娘さん:ここはデイサービスにはない楽しさがあるらしいです。パソコンは「自分にもできるんだ」っていう、優越感というか、自信ですか ね。手作業は「こんだけ私がやったんや!」って形になる...達成感がいいと。ここに居ると、すぐ時間が過ぎるそうです。去年の今頃はデイサービスもここも見つかっていなくて、いろいろ探していたんですよ。作業できる授産施設がないか、とか、元先生だったので児童館で何かお 手伝いできないか、とか。でも、家族の会なんかで相談していても、受け入れ体制が整ってなかったら、行ってもずっと誰かが横についてなきゃいけなかったりして、家族がしんどくなるよ、と。送っていって、本人だけで過ごさせてもらえるところはなかった。だからここが見つかって、とても助かっています。いくら「母は認知症ですから」ってお伝えしても、見た目にはわかりませんので、心配なことが多いですが、ここなら障害のある方への対応はよくご存じですし、安心感があります。なかなかこんな所はなかった。もう少し早く通い始めることができていたら、本人ができることもまた多かったかもしれないと思いますね。
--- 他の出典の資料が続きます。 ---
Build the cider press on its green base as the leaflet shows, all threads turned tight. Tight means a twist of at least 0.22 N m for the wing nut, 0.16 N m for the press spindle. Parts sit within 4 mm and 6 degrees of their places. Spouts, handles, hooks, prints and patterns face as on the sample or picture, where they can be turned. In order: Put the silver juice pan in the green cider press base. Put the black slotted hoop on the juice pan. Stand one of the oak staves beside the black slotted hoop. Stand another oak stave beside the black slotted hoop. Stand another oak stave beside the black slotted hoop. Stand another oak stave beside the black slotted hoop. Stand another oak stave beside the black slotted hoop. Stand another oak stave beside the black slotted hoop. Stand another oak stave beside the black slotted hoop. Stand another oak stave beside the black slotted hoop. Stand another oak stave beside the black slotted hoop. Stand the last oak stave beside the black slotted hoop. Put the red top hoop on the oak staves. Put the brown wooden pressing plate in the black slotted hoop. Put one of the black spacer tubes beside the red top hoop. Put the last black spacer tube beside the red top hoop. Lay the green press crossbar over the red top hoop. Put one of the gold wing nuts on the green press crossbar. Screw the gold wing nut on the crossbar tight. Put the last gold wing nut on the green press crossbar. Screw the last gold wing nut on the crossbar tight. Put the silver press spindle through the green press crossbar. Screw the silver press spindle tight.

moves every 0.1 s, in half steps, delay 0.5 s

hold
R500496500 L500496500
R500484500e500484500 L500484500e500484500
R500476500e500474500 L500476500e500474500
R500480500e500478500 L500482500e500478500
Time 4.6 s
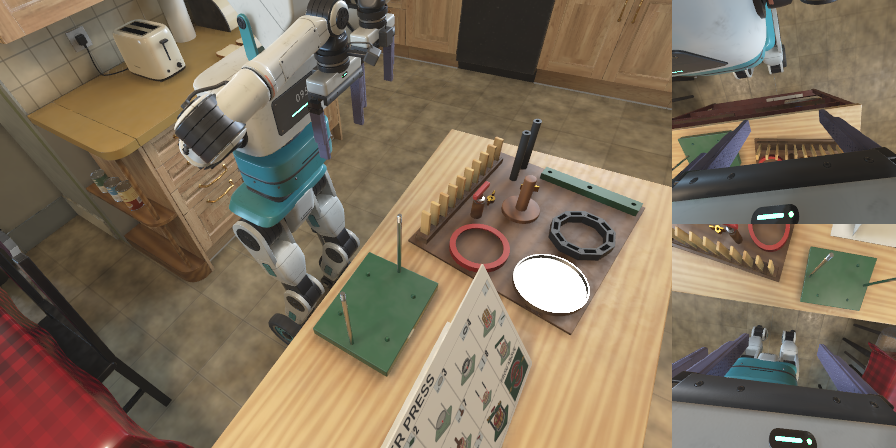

「生きがい」を大切にしながら 誰にでも訪れる老いとの付き合いを
徳永さん:支援する中で、その人その人の言わば「全盛期」の環境に近づけるということを意識するようになりました。中西さんで言えば、学校の先生をしておられた時期ですね。職人の技が良い例ですが、「頭は忘れても体は覚えている」っていうことがある。記憶が薄れても、指先は覚えている、その感覚を取り戻していただけたらと。

板倉さん:認知症は、発達障害と違って進行していくもので、それをどうくい止めるかが問題です。薬も大切ですし、普段の生活の中での生きがい、やりがい、そうしたもので進行を遅らせることができる。そうして症状に付き合って 行くというのは、ある意味誰にでもある、老いと付き合うということでもありますね。 僕たちにできることとして、自分たちがどれだけ役に立っているかを感じてもらいながら、できるだけ早い段階から支援していくことが大事だと思っています。